Up-scaling Python functions for HPC with executorlib

Up-scaling Python functions for HPC with executorlib

Jan Janssen (Max Planck Institute for Sustainable Materials)

January 14, 2026
11:00-11:30 PST / 14:00-14:30 EST / 20:00-20:30 CEST

The up-scaling of Python workflows from the execution on a local workstation to the parallel execution on an HPC typically faces three challenges: (1) the management of inter-process communication, (2) the data storage and (3) the management of task dependencies during the execution. These challenges commonly lead to a rewrite of major parts of the reference serial Python workflow to improve computational efficiency. Executorlib addresses these challenges by extending Python's ProcessPoolExecutor interface to distribute Python functions on HPC systems. It interfaces with the job scheduler directly without the need for a database or daemon process, leading to seamless up-scaling.

The presentation introduces the challenge of up-scaling Python workflows. It highlights how executorlib extends the ProcessPoolExecutor interface of the Python standard library to provide the user with a familiar interface, while the executorlib backend directly connects to the HPC job scheduler to distribute Python functions either from the login node to individual compute nodes or within an HPC allocation of a number of compute nodes, which is enabled by supporting both file-based and socket-based communication.
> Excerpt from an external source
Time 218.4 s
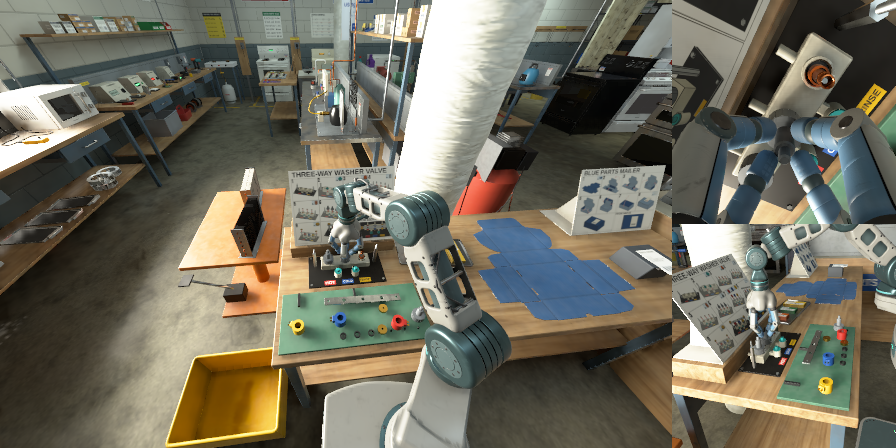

The setup of executorlib on different HPC systems is introduced, based on the current support for the SLURM job scheduler as well as the Flux framework to enable hierarchical scheduling within large HPC job allocations as commonly used on Exascale computers. Application examples are then given to demonstrate how executorlib supports the assignment of computational resources like CPU cores, number of threads and GPU resources on a per-function basis, including support for MPI, which drastically simplifies the process of up-scaling Python workflows.
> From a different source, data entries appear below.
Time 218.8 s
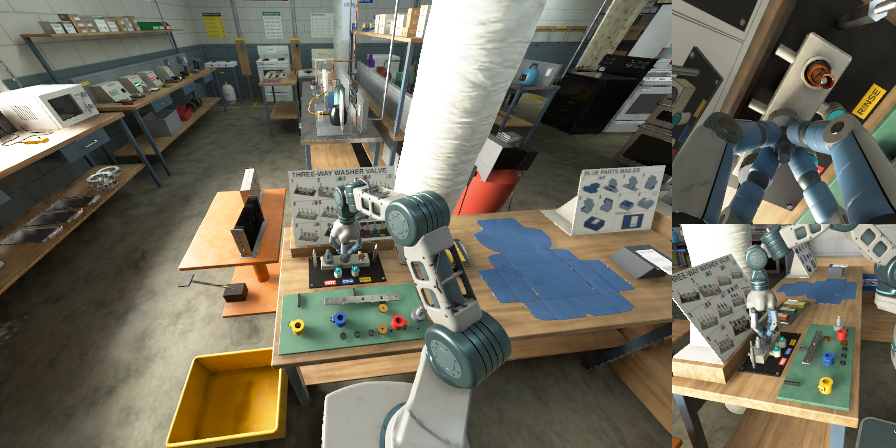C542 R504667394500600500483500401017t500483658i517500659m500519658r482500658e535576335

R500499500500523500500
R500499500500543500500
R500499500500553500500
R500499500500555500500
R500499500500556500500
In this context, the focus of this presentation is the user journey during the up-scaling of a Python workflow and how features like caching or the integrated debugging capabilities for the distributed execution of Python functions accelerate the development cycle. The presentation concludes by returning to challenges identified as part of DOE Exascale Computing Project's EXAALT effort to demonstrate how the development process was drastically simplified by using executorlib, with a specific focus on dynamic dependencies which are only resolved during run time of the Python workflow.

Register

About the Authors

Jan Janssen

Jan Janssen
Group Leader for Materials Informatics

Jan Janssen is the group leader for Materials Informatics at the Max Planck Institute for Sustainable Materials. His group focuses on applying methods from computer science including machine learning to discover novel sustainable materials with applications ranging from machine-learned interatomic potentials to large language model agents for atomistic simulation. Previously, Jan was a director’s postdoctoral fellow in the T-division at Los Alamos National Laboratory as part of the Exascale Computing Project as well as an invited postdoctoral fellow at the University of Chicago and the University of California Los Angeles. Besides his research work, Jan is the lead developer of the pyiron atomistic simulation suite, maintains over 1000 open-source materials informatics software packages for the conda-forge community and is a regular contributor to open-source software on Github.